In your mind, I want you to know that trailer frame, once it was listed up and on the jacks, you'd take off both tires and the tongue, put those in the back of the truck, and then you would go and pick up another frame you had somewhere else with eight more colonies, and so you were always moving these platform frames with these two trailer tires and the removable tongue. I only had two of the frames.

Can you imagine why this system didn't work? There were no springs on the wheels. There was nothing, no shock absorber. When you're ripping down the road with that little trailer behind you, it was off the ground more than it was on the ground. I tried to run the tires two-thirds empty. I tried anything I knew to get some sponge effect on that trailer, but it was one rough ride.

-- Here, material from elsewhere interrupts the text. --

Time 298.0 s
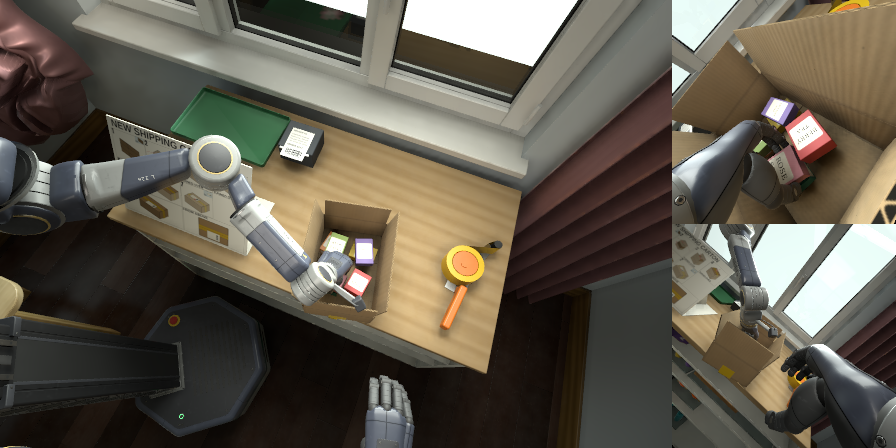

Consequently, it made a beautiful trailer frame, a great small B yard once you got it set up, but it never really came to fruition in being a useful, improvised trailer that you could attach and go. Still got it. I have no idea what happened to the welders, but it was a beautiful job. It was really nicely made, but it's long gone now. We could go on and on. I haven't had a chance to mention the bottom-high ventilator and the EMT refrigerated vest. These are all things you want to know more about, maybe sometime in the future.

I like talking about this. At the time, they were beautiful pieces of equipment, readily available, discussed everywhere. Now long gone, and for the most part, not even available on the web. Hey, thanks for listening. Until we can talk again, Jim Tew, telling you bye.